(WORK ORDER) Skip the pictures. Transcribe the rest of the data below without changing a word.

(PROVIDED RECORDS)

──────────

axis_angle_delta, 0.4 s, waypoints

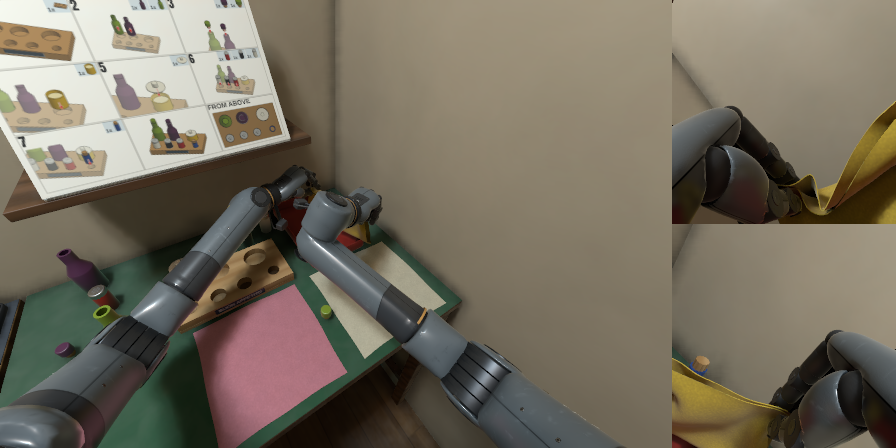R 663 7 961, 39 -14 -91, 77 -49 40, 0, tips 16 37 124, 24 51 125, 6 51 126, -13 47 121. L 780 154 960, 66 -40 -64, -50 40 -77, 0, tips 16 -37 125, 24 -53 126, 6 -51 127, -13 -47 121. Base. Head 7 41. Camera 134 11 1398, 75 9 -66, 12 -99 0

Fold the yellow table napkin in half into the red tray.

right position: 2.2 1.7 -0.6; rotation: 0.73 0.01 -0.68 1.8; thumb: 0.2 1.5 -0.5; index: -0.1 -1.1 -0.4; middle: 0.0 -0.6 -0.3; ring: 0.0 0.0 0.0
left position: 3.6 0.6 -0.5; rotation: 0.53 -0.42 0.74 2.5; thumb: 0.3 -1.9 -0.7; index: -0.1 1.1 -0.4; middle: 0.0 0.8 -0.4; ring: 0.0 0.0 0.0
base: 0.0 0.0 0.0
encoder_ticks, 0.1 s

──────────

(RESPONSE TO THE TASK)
axis_angle_delta, 0.4 s, waypoints

R 663 7 961, 39 -14 -91, 77 -49 40, 0, tips 16 37 124, 24 51 125, 6 51 126, -13 47 121. L 780 154 960, 66 -40 -64, -50 40 -77, 0, tips 16 -37 125, 24 -53 126, 6 -51 127, -13 -47 121. Base. Head 7 41. Camera 134 11 1398, 75 9 -66, 12 -99 0

Fold the yellow table napkin in half into the red tray.

right position: 2.2 1.7 -0.6; rotation: 0.73 0.01 -0.68 1.8; thumb: 0.2 1.5 -0.5; index: -0.1 -1.1 -0.4; middle: 0.0 -0.6 -0.3; ring: 0.0 0.0 0.0
left position: 3.6 0.6 -0.5; rotation: 0.53 -0.42 0.74 2.5; thumb: 0.3 -1.9 -0.7; index: -0.1 1.1 -0.4; middle: 0.0 0.8 -0.4; ring: 0.0 0.0 0.0
base: 0.0 0.0 0.0
encoder_ticks, 0.1 s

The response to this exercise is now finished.